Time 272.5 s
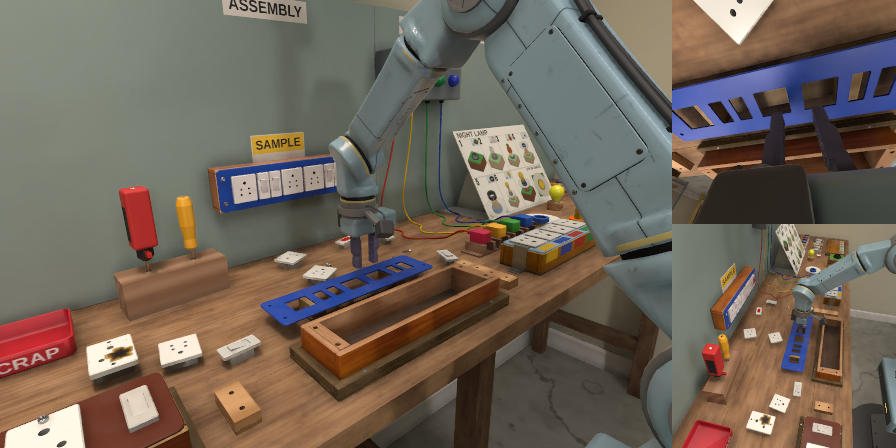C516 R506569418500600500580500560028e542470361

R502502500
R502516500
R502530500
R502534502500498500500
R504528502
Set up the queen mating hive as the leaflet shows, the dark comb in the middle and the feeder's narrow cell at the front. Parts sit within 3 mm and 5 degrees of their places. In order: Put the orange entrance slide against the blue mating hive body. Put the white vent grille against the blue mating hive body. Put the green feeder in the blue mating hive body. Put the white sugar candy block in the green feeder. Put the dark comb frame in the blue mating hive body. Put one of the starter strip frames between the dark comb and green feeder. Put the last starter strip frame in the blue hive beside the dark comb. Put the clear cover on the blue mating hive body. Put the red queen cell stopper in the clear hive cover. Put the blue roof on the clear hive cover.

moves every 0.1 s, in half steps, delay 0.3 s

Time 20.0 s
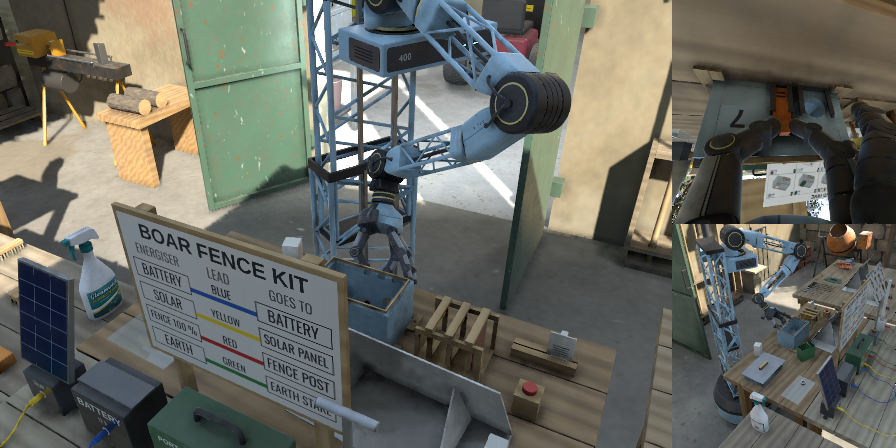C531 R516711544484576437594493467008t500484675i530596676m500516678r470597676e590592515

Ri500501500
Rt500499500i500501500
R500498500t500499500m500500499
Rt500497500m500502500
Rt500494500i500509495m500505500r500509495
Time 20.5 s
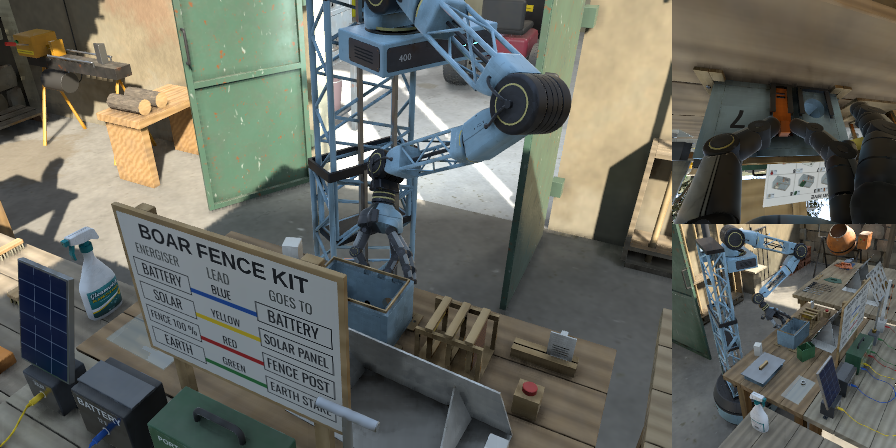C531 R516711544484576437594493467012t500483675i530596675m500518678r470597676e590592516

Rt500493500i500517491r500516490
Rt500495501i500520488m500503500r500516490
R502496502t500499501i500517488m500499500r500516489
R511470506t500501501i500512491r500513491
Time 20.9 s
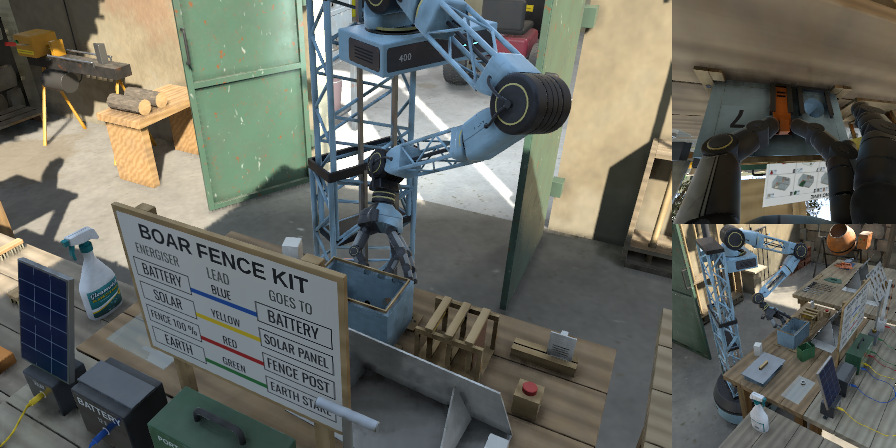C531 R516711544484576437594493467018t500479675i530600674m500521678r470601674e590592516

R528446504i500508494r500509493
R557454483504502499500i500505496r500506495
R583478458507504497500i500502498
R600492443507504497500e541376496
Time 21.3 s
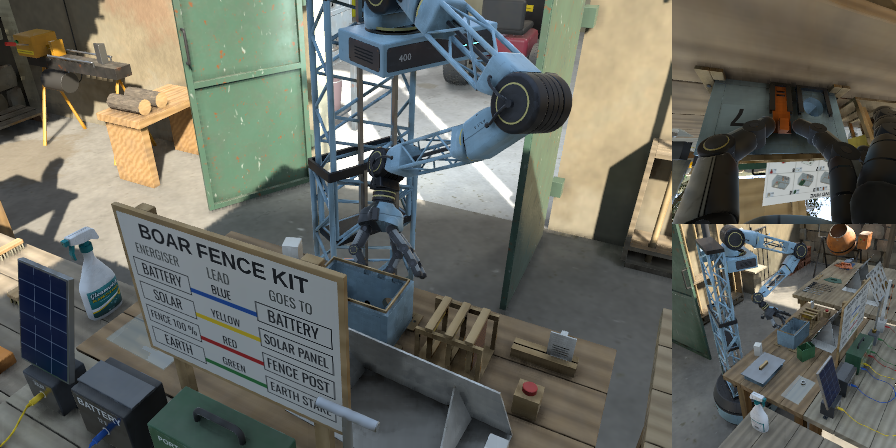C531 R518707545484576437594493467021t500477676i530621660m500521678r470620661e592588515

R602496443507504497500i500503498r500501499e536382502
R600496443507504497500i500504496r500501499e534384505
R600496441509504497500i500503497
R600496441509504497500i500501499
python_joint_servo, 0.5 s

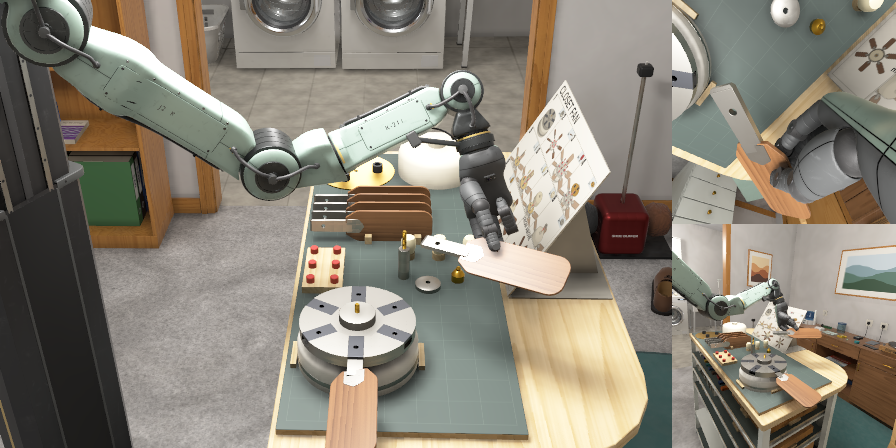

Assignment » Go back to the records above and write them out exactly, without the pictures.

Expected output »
Time 272.5 s
C516 R506569418500600500580500560028e542470361

R502502500
R502516500
R502530500
R502534502500498500500
R504528502
Set up the queen mating hive as the leaflet shows, the dark comb in the middle and the feeder's narrow cell at the front. Parts sit within 3 mm and 5 degrees of their places. In order: Put the orange entrance slide against the blue mating hive body. Put the white vent grille against the blue mating hive body. Put the green feeder in the blue mating hive body. Put the white sugar candy block in the green feeder. Put the dark comb frame in the blue mating hive body. Put one of the starter strip frames between the dark comb and green feeder. Put the last starter strip frame in the blue hive beside the dark comb. Put the clear cover on the blue mating hive body. Put the red queen cell stopper in the clear hive cover. Put the blue roof on the clear hive cover.

moves every 0.1 s, in half steps, delay 0.3 s

Time 20.0 s
C531 R516711544484576437594493467008t500484675i530596676m500516678r470597676e590592515

Ri500501500
Rt500499500i500501500
R500498500t500499500m500500499
Rt500497500m500502500
Rt500494500i500509495m500505500r500509495
Time 20.5 s
C531 R516711544484576437594493467012t500483675i530596675m500518678r470597676e590592516

Rt500493500i500517491r500516490
Rt500495501i500520488m500503500r500516490
R502496502t500499501i500517488m500499500r500516489
R511470506t500501501i500512491r500513491
Time 20.9 s
C531 R516711544484576437594493467018t500479675i530600674m500521678r470601674e590592516

R528446504i500508494r500509493
R557454483504502499500i500505496r500506495
R583478458507504497500i500502498
R600492443507504497500e541376496
Time 21.3 s
C531 R518707545484576437594493467021t500477676i530621660m500521678r470620661e592588515

R602496443507504497500i500503498r500501499e536382502
R600496443507504497500i500504496r500501499e534384505
R600496441509504497500i500503497
R600496441509504497500i500501499
python_joint_servo, 0.5 s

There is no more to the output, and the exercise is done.